In line with the 2013 Health Act and the national framework agreed with industry, if a company would like a medicine to be reimbursed by the HSE, the company must submit an application to the HSE to have the new medicine added to the reimbursement list.
Reimbursement is for licensed indications which have been granted market authorisation by the European Medicines Agency or the Health Products Regulatory Authority.
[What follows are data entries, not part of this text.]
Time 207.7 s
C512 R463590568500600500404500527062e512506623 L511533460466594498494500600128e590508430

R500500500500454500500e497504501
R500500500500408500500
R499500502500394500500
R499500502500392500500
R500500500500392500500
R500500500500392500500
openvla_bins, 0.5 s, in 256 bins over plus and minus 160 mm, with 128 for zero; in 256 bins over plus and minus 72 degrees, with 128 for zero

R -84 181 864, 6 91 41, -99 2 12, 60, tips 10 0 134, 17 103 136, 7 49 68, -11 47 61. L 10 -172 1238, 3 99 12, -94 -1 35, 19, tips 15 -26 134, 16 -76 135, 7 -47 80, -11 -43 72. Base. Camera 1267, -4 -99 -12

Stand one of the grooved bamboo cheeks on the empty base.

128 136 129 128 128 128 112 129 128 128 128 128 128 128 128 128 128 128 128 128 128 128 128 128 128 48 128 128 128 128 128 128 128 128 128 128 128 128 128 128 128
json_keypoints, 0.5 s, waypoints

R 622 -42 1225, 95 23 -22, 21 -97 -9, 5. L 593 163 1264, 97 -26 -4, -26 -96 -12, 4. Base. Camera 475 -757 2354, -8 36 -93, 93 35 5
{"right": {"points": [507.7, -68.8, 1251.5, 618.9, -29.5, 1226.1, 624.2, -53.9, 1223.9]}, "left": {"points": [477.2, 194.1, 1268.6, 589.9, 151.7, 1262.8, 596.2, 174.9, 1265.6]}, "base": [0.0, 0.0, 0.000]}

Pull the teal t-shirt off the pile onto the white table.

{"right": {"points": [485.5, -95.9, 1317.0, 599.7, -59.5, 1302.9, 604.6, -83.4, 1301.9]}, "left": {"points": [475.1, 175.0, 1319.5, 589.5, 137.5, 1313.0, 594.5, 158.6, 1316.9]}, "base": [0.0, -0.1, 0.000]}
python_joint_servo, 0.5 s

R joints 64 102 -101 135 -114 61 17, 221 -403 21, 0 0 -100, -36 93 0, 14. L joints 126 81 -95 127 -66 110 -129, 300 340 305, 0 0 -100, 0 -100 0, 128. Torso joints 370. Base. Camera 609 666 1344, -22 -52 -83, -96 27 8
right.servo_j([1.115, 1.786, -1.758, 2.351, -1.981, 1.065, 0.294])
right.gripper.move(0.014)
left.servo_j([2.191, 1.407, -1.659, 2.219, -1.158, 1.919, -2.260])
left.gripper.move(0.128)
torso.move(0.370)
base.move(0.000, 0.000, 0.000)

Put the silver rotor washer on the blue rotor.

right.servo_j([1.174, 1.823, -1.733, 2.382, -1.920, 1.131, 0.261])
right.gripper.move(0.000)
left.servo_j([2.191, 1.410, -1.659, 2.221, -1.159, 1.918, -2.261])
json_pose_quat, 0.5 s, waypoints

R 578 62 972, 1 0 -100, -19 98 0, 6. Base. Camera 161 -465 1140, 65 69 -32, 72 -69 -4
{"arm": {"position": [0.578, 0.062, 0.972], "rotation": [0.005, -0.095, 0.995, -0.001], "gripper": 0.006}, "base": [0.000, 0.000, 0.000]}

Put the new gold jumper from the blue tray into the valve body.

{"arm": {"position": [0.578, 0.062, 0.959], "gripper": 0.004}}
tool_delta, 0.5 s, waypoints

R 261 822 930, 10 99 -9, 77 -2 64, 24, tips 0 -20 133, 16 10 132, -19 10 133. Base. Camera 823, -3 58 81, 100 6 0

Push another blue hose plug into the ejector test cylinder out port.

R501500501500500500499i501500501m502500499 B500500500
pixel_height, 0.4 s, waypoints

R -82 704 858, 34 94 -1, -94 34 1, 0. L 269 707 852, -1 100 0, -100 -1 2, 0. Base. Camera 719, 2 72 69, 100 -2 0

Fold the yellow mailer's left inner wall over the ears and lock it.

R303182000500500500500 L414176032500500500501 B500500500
I am advised by the HSE that it has received two applications for the reimbursement of Osimertinib (Tagrisso):
1) The treatment of adult patients with locally advanced or metastatic EGFR T790M mutation-positive non-small cell lung cancer (NSCLC). In May 2018, the NCPE recommended that osimertinib not be considered for reimbursement for this indication unless cost-effectiveness can be improved relative to existing treatments. The application has had a positive recommendation from the HSE Drugs Committee and is currently under consideration by the HSE in line with the 2013 Health Act.
2) The first-line treatment of adult patients with locally advanced or metastatic NSCLC with activating epidermal growth factor receptor (EGFR) mutations.
In respect of this indication, a health technology assessment was completed on 6 August 2019 with the NCPE recommending that Osimertinib not be considered for reimbursement unless cost effectiveness can be improved relative to existing treatments. The HSE will assess this application for reimbursement in line with the 2013 Health Act.